「男性に妊活のタイムリミットはない」という勘違い

セミナーに登壇した産婦人科医の宋美玄


「男性にタイムリミットはない」という勘違い

一方で芸能人が60歳でもお父さんになったなどのニュースを見て、男女の間でも「男はいつまででも大丈夫だよね」と思っている方も多くいます。しかし、加齢とともに精子の状態も悪くなります。

女性ほど大きな影響はありませんが、男性も年齢とともに妊娠をさせづらくなります。精液の量も減るし、精子の運動率も減ります。たくさんお子さんがいらっしゃる方でも、年齢が上がると精液の所見が悪くて不妊治療をされた方もいます。

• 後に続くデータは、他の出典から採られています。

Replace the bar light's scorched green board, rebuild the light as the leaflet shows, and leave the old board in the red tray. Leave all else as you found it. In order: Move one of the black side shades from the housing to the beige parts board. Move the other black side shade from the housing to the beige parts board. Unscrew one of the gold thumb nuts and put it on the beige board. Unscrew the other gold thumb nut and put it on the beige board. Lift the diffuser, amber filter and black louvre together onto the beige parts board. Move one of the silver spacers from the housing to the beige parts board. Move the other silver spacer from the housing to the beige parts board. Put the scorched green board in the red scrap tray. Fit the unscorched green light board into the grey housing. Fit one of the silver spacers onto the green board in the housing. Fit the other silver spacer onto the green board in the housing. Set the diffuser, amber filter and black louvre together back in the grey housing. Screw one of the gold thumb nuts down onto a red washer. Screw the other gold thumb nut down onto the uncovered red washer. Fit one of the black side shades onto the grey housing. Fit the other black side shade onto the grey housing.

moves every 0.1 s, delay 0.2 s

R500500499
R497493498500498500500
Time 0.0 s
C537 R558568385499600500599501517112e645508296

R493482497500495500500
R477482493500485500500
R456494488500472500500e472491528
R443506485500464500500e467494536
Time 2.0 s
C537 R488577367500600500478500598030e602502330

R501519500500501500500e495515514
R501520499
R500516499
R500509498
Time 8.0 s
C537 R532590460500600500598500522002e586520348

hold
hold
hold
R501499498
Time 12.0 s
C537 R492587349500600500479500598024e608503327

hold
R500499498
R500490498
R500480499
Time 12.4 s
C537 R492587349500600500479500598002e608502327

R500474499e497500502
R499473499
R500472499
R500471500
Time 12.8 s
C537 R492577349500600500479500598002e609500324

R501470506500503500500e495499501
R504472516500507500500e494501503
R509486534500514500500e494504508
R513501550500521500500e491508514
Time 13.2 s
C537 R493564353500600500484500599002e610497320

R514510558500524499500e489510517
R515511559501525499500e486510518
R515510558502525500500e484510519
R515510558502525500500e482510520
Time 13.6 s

つまり、タイムリミットは男女ともにあるということです。

男性の検査では、出した精液を顕微鏡で見て、ちゃんと卵管の中を泳ぎ切れるような運動率であるか、濃度は足りているかなどの検査なので、身体の負担は女性と比べると少ないです。しかし、病院で容器をもらって提出するというのは精神的に大きな負担のようで、相手が精液検査を受けてくれないまま時間が経って今度は女性の方が高齢と言われる年になってしまうというのはよくある光景です。


講演に聞き入るメディア関係者

妊活は「ふたり」でやろう

妊活は女性が一人でやるものではなく、夫婦で協力していくことが大事です。妊活の時間短縮にもなりますし、夫婦関係にも良い影響があります。今まで妊活というと、女性が基礎体温を測ったり、排卵日を予測したり、「あなた、今日がチャンスよ」と言って夫に「うざがられ」たり、体にいいものを食べたりという女性主導のイメージでした。

しかし、WHOの調査では半分くらい男性側にも原因があると発表されました。この原因は精子だけではなく、勃起や射精など性機能にも関係すると言われています。そして、男性の100人に1人が無精子症と言われています。男性と女性がふたりで向き合う必要があります。

また、妊活ジェンダーギャップ調査の抜粋なんですが、やはり妊活はいいことばかりではありません。生理がくるたびにがっかりしたり、がっかりした妻の姿を見て、夫がプレッシャーを感じたり……。これらの困難に夫婦で一緒に取り組むことで、めでたく授かった場合、育児をするときも両方が当事者意識を持ちやすくなります。そうした未来を見据えても、夫婦で妊活に参画するのがいいかなと思います。